Yesterday, it was reported that the armed SRO arrived at the building as the shooting was taking place, and did not go in to confront the shooter.
The local chief/sheriff was really going off on this, maintaining that the officer should have gone in to stop the carnage. (The guy, of retirement age, evidently quit)
Now, I’ve been to a lot of “active shooter” training over the years, and the paradigm of all the training has been NOT to go in alone. The ideal is 3-4 officers going in using a “diamond formation” small-unit tactics exactly as the military does.
Two officers would be a bare minimum. One pistol-armed officer going up against a suspect with an AR would have been at a severe disadvantage at best
Sounds to me like the guy was simply following existing protocol, rather than being cowardly.

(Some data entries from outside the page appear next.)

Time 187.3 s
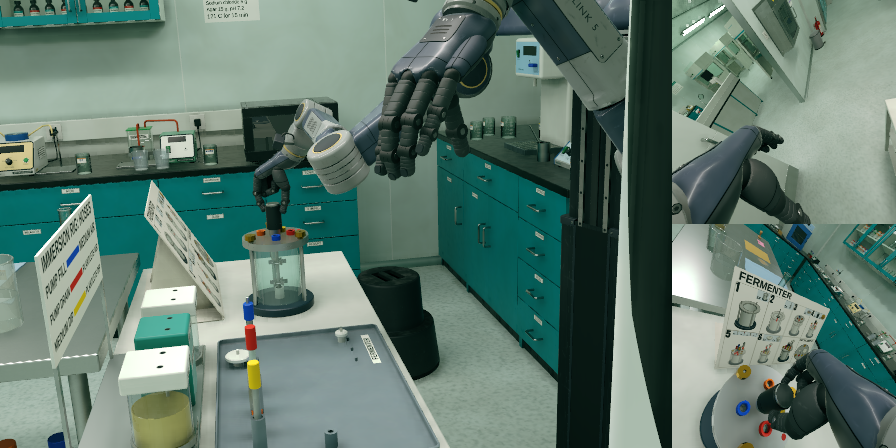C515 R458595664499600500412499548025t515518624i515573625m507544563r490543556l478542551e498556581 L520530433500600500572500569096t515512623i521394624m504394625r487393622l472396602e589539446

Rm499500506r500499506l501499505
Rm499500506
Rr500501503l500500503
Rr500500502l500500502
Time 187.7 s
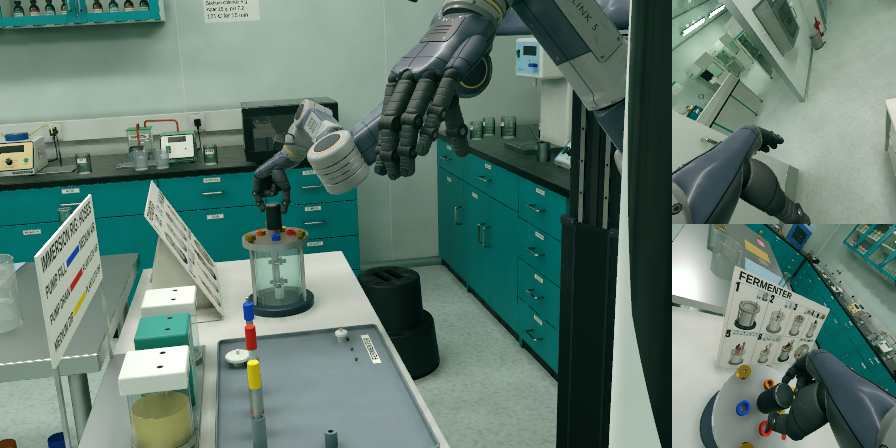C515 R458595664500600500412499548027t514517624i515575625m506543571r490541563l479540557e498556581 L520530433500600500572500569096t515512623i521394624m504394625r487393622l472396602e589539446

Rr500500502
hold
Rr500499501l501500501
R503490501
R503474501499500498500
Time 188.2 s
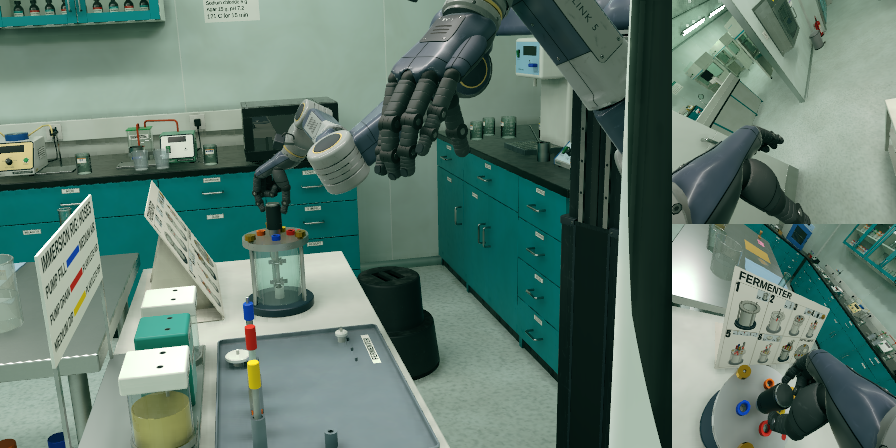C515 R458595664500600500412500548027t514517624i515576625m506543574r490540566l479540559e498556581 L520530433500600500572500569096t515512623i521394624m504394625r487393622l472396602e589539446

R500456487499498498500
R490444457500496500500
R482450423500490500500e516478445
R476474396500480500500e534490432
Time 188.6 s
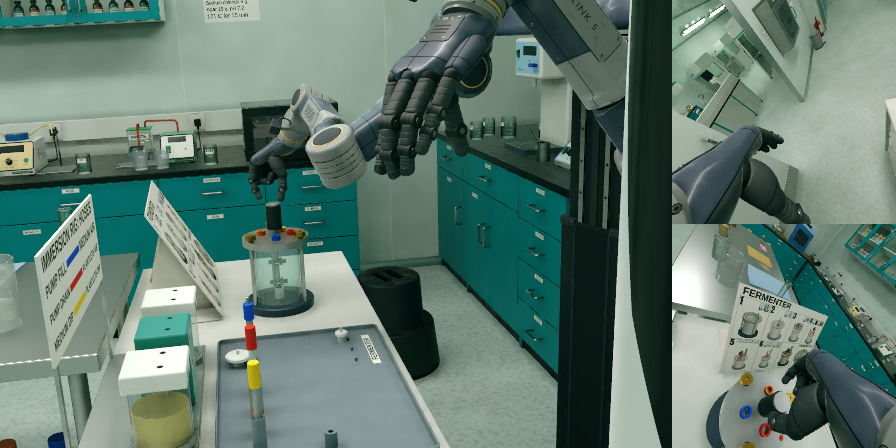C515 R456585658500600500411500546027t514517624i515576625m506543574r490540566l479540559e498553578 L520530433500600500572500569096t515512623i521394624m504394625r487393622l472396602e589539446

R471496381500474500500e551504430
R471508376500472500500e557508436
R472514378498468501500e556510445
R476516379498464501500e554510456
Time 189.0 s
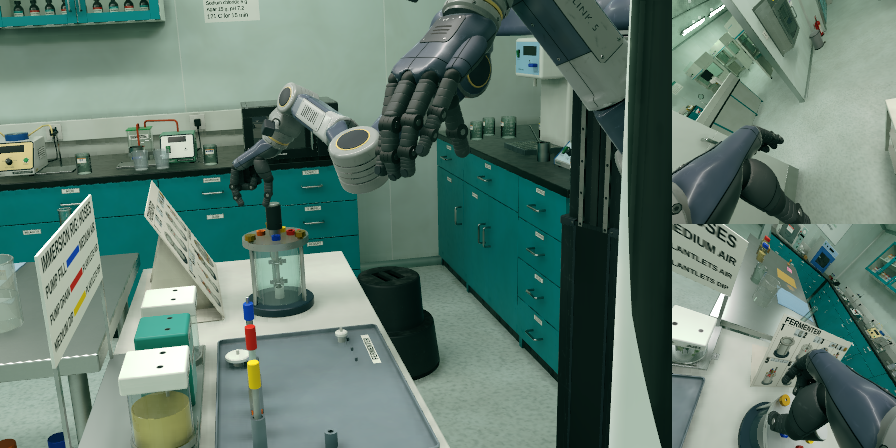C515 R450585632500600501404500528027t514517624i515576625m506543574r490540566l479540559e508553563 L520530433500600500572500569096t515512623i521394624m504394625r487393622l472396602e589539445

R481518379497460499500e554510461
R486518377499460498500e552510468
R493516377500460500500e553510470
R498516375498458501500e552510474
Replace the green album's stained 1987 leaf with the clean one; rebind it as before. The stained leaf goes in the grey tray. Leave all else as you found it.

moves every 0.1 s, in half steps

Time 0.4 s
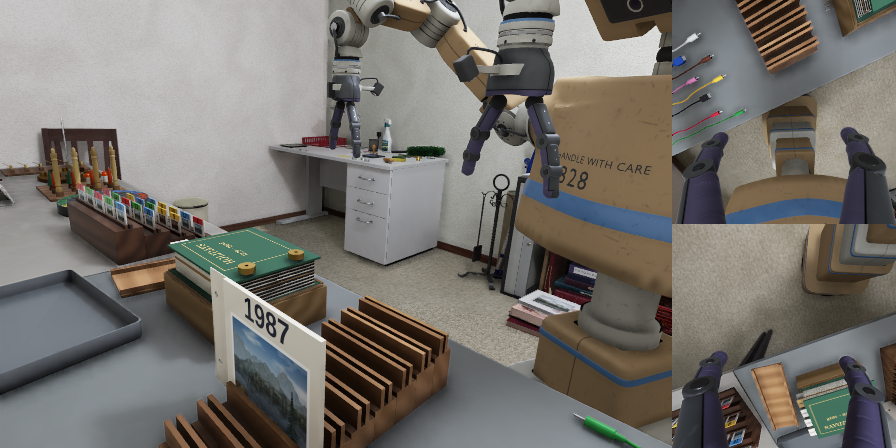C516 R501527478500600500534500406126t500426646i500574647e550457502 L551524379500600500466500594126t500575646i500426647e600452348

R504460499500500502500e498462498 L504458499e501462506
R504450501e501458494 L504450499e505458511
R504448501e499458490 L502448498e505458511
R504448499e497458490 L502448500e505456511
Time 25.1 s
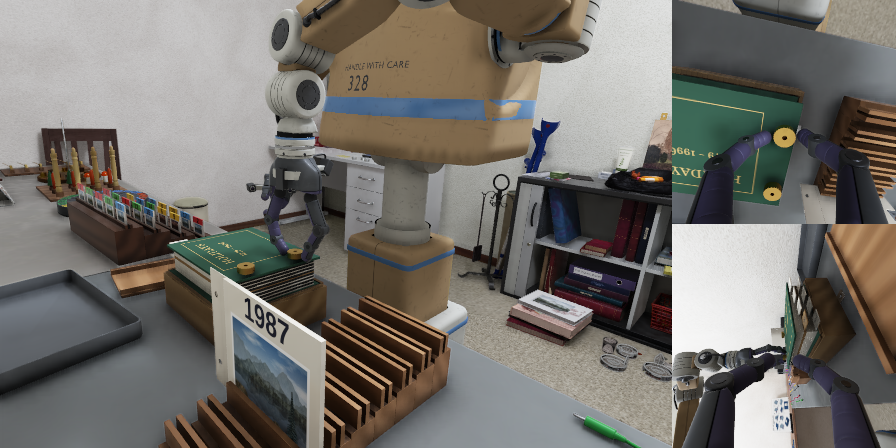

I'm not in LE, but I'm under the impression that what you describe is ideal. I thought the prevalent tactic was for whomever arrives on the scene of an active shooter, even if one, is to confront the shooter. That does not mean be a gladiator, but seeking out the shooter using concealment as appropriate. This is based on the evidence that mass shooters will panic and stop once there is resistance, even if it is not overwhelming. Is that not the current philosophy on the best tactic?
I'm not advocating certain death for by being stupid about it, but using as much concealment and cover as possible to get within range with a handgun realizing that a handgun opposed to a rifle is very risky seems to be the prominent thought. Is this not true?
These folks are paid to do a job and they are armed.